È stata da subito ribattezzata il nuovo Eldorado dei consumatori italiani: è la portabilità del conto corrente. Grazie al decreto legge 3/2015 sulle banche popolari ha trovato posto anche questa misura che dal 25 giugno consente di trasferire il conto senza più attese, burocrazia e spese. Una procedura anche veloce, visto che avviene in massimo 12 giorni lavorativi dal momento in cui il cliente autorizza la nuova banca a trasferire il conto. Si tratta di un limite perentorio valido per tutte le banche e gli istituti di pagamento entro cui chiudere anche i servizi finanziari e di pagamento che sono appoggiati sul conto, come l’accredito dello stipendio, le utenze domestiche o la rata del mutuo. Un Eden, appunto, per i milioni di correntisti italiani costretti, invece, da decenni a pagare centinaia di euro ed aspettare anche 3 mesi per cambiare banca. Tutto in barba alla concorrenza e al risparmio, nonostante dal 2007 – quando Pierluigi Bersani mise in atto le famose lenzuolate nel nome della liberalizzazione – sia stato già cancellato il costo di chiusura del conto.

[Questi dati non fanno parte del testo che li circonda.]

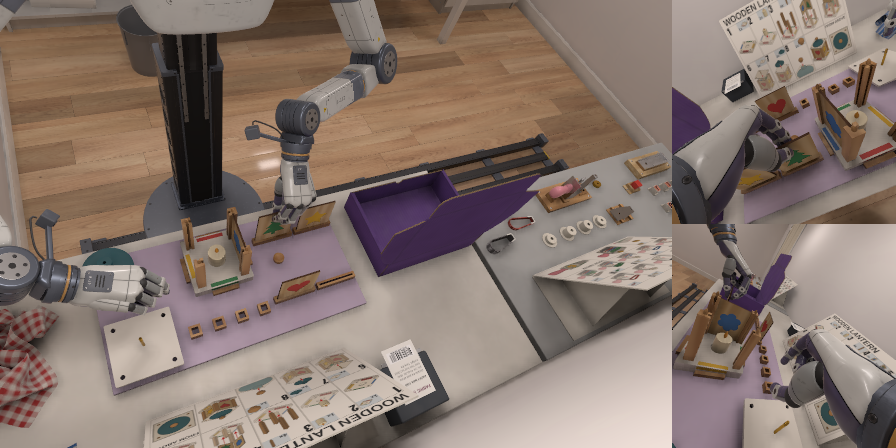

Nessun indugio, quindi, per tutti i risparmiatori che negli ultimi 55 giorni hanno deciso di cambiare banca in tempi certi e rapidi avendone trovata un’altra più conveniente? Veramente gli istituti non mettono più i bastoni tra le ruote a coloro che le vogliono abbandonare, utilizzando ottime armi come le lungaggini burocratiche o i numerosi balzelli? Purtroppo la risposta è negativa: fino ad aggi risulta ancora difficile il passaggio da una banca all’altra e quello che si trova superando la porta girevole delle filiali sono solo informazioni fuorvianti, moduli che mancano e procedure che non tengono conto della nuova legge, così come ha dimostrato un’indagine sul campo condotta da Altroconsumo.

Anche se banche e poste hanno avuto tre mesi di tempo per adeguarsi alle nuove norme, gli stessi operatori continuano a non conoscere (o ignorare) le novità della procedura di portabilità. In primis quella che riguarda il modulo di richiesta per trasferire il conto corrente. Il cliente che vuole cambiare conto, infatti, non deve fare altro che recarsi nella nuova banca e compilare un’autorizzazione in cui indicare i bonifici e gli addebiti diretti da trasferire, se intende trasferire il saldo positivo del conto e se intende anche chiudere il conto originario. Peccato che poi nella realtà il documento non si trovi o che, comunque, durante l’indagine condotta dall’Associazione, sia stato reperito solo nell’8% dei casi. Una percentuale che, ironia della sorte, è uguale al numero dei correntisti tradizionali che – riporta il Sole 24 Ore – nel 2014 hanno deciso di tradire il proprio istituto. (Sale, invece, al 18% il numero dei clienti online).

Eppure il risparmio è proprio dietro l’angolo: secondo l’Antitrust, infatti, cambiando il conto corrente si potrebbero risparmiare fino a 180 euro all’anno. Mentre si scopre – da un monitoraggio Adusberf e Federconsumatori di dicembre 2014, che il costo medio di gestione di un conto con “profilo a bassa operatività” è di 321 euro, contro una media europea di 114 euro.

Del resto gli ostacoli disseminati dal sistema bancario per scoraggiare la portabilità sono alimentati anche dalla cattiva comunicazione che si trova tutt’oggi allo sportello. La procedura che continua a essere comunicata al cliente è quella vecchia (chiudere il vecchio conto, aprirne uno nuovo e solo allora trasferire i rapporti), mentre dal 25 giugno le nuove norme prevedono che sia la nuova banca a mettersi in contatto con la vecchia per il trasferimento entro due settimane dei servizi di pagamento. Tempistica che, meglio sottolinearlo, non dipende dalle banche ma è uguale per tutti.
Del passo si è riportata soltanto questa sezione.